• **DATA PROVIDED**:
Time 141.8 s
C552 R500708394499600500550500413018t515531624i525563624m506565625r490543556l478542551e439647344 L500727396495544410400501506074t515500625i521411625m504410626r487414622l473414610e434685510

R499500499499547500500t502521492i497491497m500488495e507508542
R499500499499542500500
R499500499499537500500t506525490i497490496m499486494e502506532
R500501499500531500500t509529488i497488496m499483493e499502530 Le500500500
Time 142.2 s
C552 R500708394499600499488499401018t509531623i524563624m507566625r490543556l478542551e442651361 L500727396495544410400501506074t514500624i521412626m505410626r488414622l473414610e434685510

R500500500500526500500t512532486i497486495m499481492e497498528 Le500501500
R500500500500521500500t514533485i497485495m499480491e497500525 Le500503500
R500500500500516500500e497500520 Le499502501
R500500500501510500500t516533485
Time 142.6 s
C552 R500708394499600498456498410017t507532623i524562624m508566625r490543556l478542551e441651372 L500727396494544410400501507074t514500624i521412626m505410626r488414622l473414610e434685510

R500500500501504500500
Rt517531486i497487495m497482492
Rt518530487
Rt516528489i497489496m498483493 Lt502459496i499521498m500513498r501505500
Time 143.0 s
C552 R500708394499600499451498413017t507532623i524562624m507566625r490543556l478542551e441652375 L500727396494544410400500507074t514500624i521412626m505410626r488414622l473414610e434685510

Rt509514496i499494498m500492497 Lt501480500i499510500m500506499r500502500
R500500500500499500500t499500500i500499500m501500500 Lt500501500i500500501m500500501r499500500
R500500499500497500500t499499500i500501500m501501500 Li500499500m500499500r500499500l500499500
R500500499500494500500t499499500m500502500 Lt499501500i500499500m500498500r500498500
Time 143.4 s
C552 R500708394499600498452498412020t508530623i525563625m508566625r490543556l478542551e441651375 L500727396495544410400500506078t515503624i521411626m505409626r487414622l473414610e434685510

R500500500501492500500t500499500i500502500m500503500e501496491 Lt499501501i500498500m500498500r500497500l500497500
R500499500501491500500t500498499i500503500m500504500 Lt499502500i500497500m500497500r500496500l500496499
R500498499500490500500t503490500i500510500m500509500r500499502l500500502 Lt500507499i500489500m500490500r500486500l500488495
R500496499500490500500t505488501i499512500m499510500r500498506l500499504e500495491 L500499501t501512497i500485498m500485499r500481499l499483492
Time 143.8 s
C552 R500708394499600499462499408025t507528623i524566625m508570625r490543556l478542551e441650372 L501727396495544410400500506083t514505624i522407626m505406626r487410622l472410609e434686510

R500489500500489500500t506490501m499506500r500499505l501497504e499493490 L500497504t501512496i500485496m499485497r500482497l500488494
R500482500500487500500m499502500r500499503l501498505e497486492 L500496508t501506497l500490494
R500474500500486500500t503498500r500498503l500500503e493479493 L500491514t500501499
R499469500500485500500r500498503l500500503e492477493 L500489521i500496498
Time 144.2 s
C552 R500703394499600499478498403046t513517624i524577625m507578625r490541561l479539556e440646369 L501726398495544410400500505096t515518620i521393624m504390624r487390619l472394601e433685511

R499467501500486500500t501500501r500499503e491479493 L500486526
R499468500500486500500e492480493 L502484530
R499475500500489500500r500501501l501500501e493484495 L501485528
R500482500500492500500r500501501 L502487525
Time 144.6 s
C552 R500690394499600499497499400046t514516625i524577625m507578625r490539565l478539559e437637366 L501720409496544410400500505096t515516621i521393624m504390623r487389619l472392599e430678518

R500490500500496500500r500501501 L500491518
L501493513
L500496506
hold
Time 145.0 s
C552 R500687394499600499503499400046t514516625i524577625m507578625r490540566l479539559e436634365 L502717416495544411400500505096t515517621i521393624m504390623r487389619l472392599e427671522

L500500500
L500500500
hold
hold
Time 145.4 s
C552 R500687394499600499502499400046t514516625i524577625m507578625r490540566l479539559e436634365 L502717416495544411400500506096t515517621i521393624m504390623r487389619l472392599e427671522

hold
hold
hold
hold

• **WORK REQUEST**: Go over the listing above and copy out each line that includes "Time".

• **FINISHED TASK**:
Time 141.8 s
Time 142.2 s
Time 142.6 s
Time 143.0 s
Time 143.4 s
Time 143.8 s
Time 144.2 s
Time 144.6 s
Time 145.0 s
Time 145.4 s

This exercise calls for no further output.